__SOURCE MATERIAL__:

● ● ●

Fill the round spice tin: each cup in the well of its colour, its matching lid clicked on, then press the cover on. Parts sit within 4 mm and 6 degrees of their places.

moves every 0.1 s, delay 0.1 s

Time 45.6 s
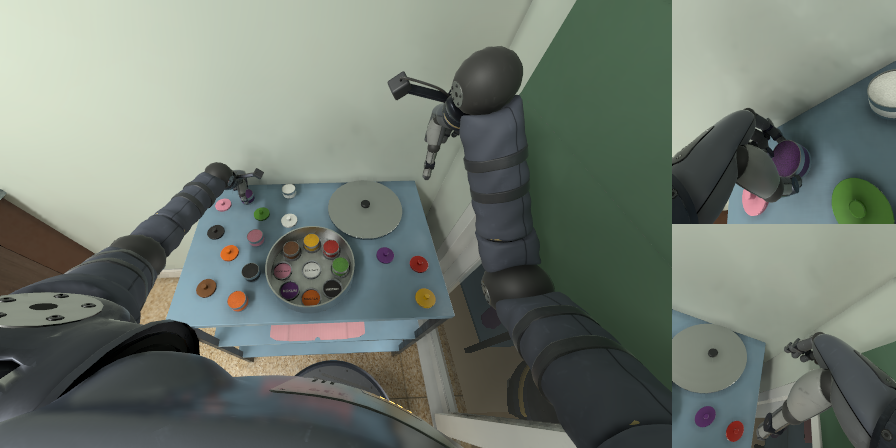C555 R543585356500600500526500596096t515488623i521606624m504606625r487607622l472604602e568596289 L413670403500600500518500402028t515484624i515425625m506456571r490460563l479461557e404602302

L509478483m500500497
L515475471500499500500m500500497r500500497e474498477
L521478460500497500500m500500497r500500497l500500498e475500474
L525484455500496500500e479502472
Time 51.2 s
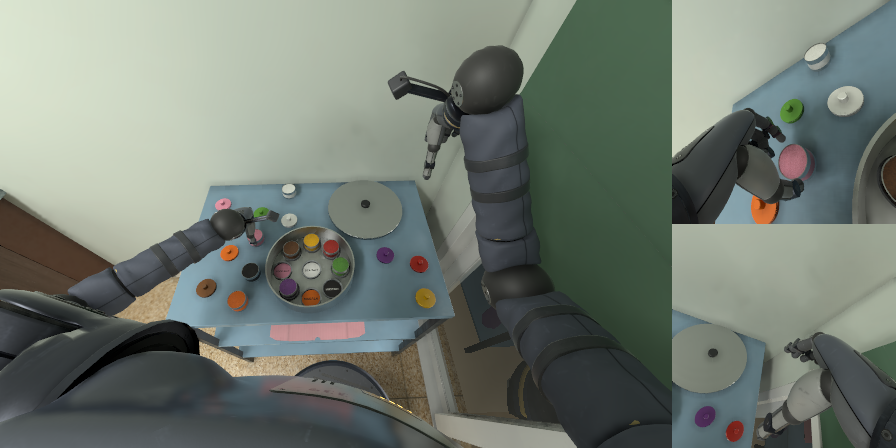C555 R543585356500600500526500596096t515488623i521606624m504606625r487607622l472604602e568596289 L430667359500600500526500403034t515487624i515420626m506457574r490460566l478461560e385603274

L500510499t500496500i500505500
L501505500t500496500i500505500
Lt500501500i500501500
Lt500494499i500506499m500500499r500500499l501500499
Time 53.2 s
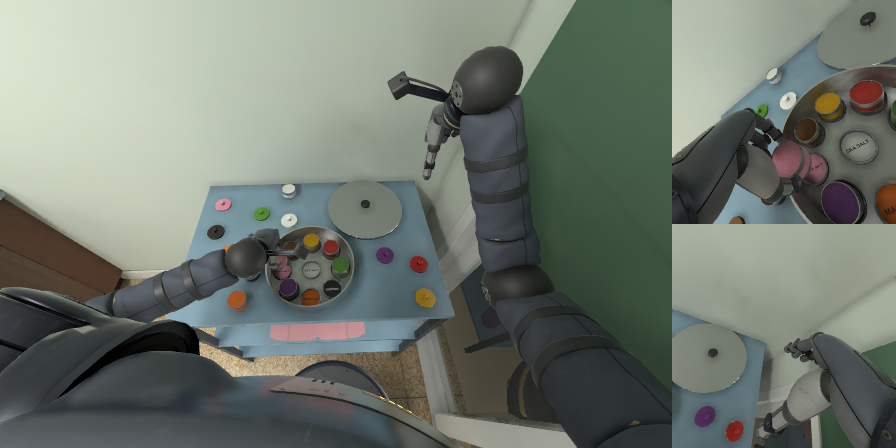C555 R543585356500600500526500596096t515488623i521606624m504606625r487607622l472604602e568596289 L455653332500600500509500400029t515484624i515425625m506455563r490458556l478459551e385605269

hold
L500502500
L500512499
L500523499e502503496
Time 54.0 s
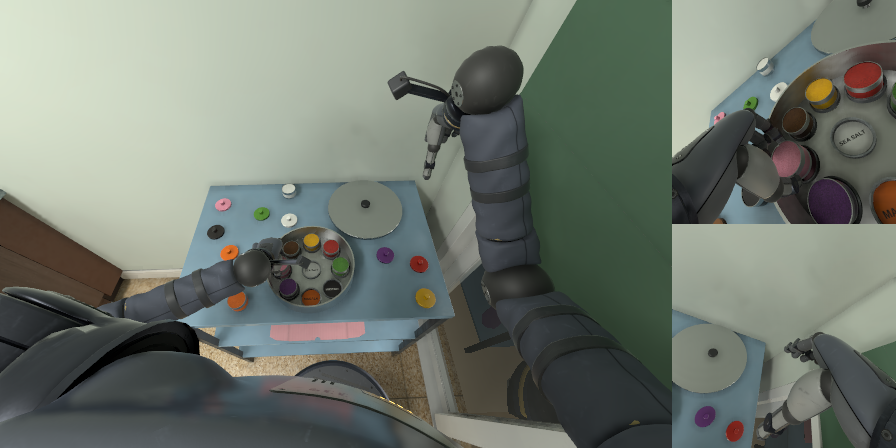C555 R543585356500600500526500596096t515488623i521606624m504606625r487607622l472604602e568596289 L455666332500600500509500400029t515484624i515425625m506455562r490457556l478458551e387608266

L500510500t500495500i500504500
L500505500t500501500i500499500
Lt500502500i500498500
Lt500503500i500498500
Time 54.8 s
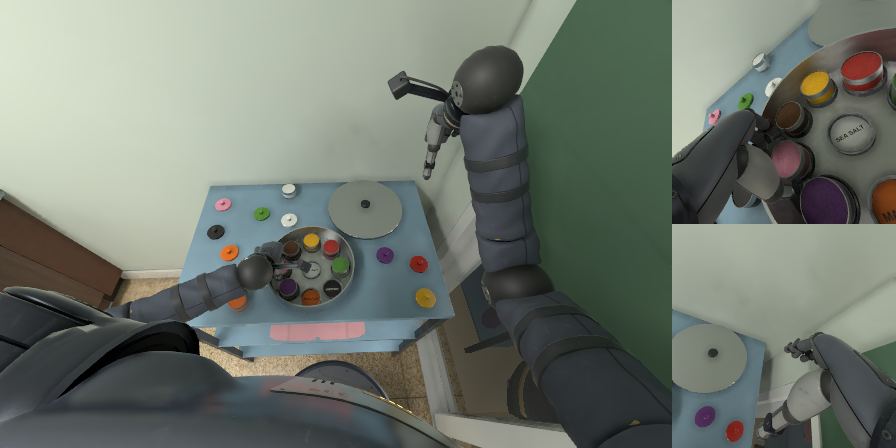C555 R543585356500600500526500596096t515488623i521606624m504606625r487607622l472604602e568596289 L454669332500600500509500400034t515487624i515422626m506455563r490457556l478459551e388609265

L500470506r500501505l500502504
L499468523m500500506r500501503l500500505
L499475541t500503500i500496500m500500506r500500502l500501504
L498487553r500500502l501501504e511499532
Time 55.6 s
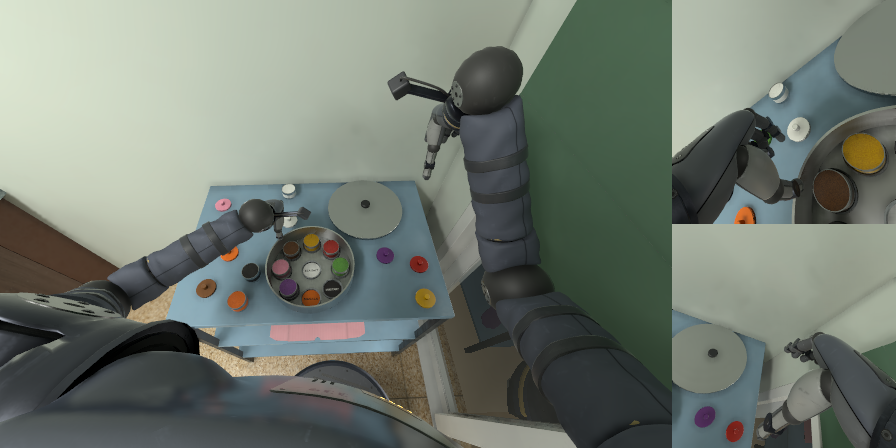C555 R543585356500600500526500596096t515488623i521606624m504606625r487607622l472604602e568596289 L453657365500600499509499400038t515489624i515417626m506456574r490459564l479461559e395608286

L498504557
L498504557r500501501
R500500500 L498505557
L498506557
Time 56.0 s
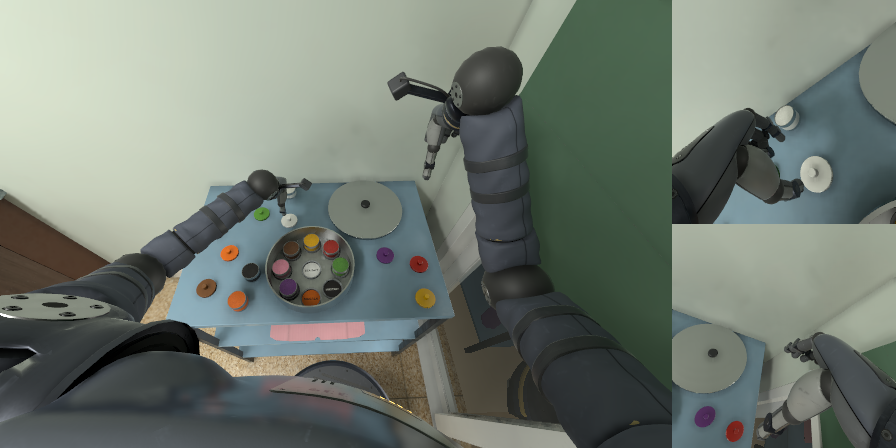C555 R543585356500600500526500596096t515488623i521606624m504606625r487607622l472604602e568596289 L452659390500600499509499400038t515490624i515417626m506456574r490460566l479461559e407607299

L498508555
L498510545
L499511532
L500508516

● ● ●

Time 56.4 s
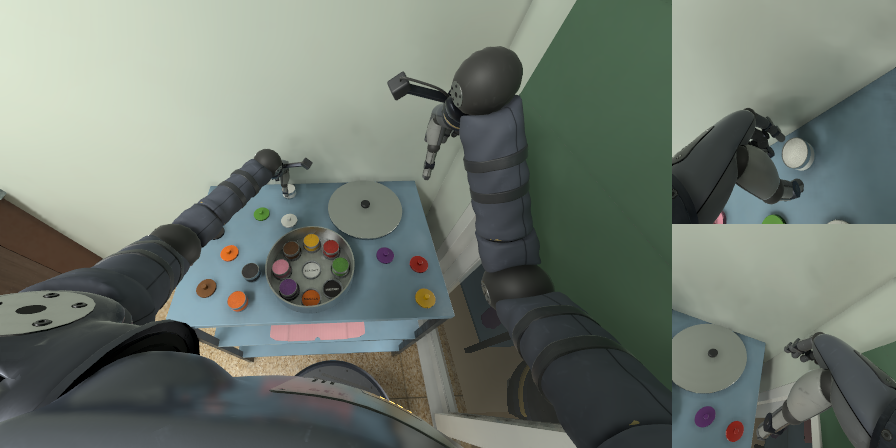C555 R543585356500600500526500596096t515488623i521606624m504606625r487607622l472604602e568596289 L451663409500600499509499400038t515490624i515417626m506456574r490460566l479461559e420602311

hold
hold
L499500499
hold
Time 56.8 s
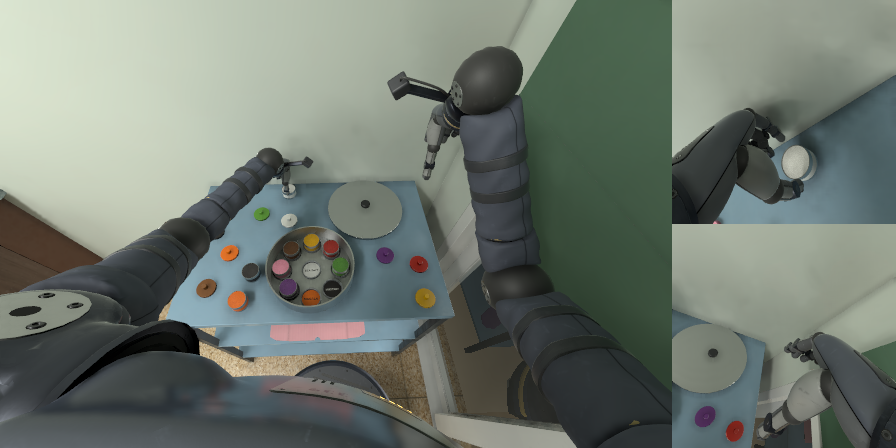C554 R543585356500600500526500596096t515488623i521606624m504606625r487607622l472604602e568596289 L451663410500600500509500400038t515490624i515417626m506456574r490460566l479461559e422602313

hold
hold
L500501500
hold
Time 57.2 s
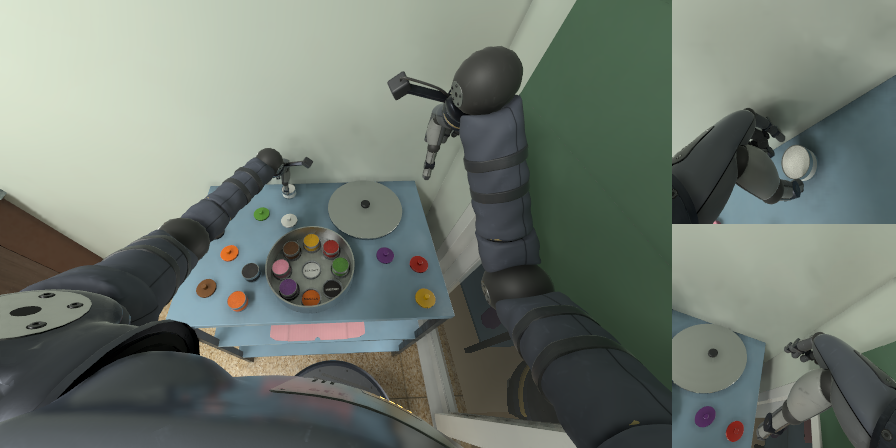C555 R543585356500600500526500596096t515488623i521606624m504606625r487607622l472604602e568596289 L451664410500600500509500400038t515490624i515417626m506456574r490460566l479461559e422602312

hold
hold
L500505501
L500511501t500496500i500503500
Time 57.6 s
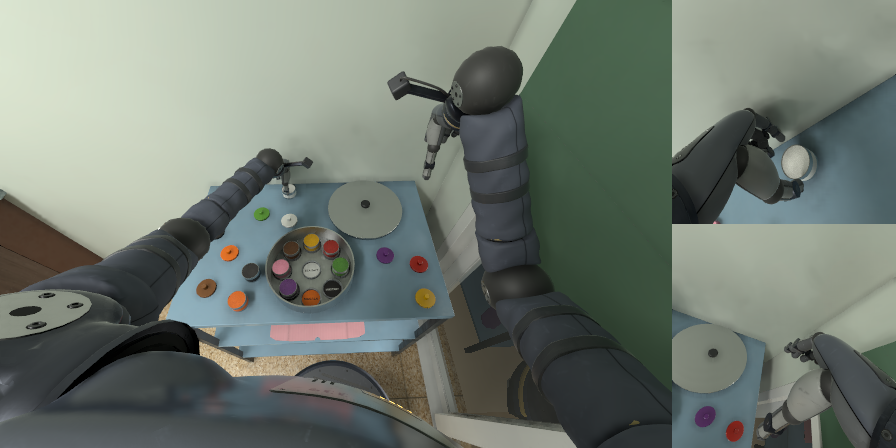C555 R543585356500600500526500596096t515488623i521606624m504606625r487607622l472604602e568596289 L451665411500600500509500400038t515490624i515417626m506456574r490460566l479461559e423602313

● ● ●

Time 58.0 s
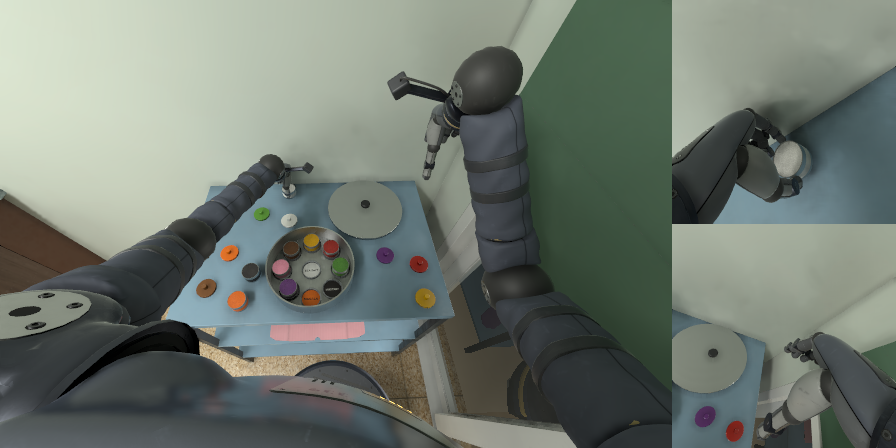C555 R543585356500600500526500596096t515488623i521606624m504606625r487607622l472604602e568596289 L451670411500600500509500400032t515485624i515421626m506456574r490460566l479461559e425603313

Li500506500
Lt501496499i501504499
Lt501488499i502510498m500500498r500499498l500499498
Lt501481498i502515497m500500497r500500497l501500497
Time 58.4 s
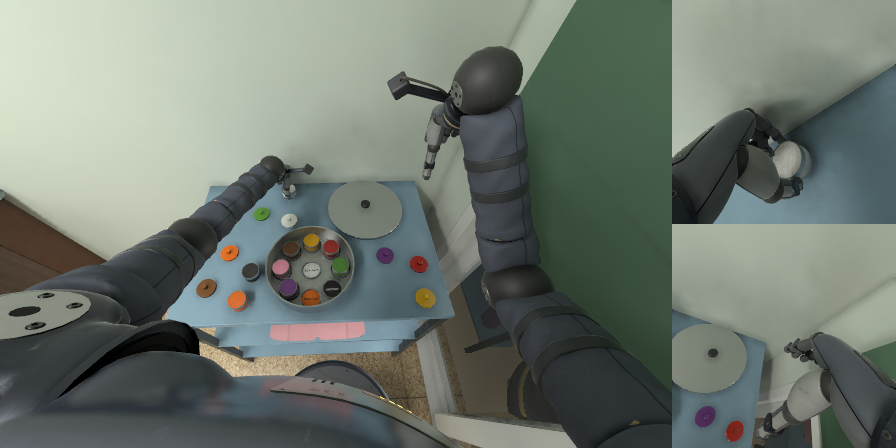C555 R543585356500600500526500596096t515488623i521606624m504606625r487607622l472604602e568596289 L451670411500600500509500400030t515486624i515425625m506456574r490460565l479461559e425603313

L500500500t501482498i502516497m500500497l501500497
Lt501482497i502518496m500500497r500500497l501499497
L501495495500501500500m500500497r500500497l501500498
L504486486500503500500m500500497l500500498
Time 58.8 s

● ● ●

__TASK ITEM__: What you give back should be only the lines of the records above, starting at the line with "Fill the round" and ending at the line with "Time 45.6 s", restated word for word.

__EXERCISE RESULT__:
Fill the round spice tin: each cup in the well of its colour, its matching lid clicked on, then press the cover on. Parts sit within 4 mm and 6 degrees of their places.

moves every 0.1 s, delay 0.1 s

Time 45.6 s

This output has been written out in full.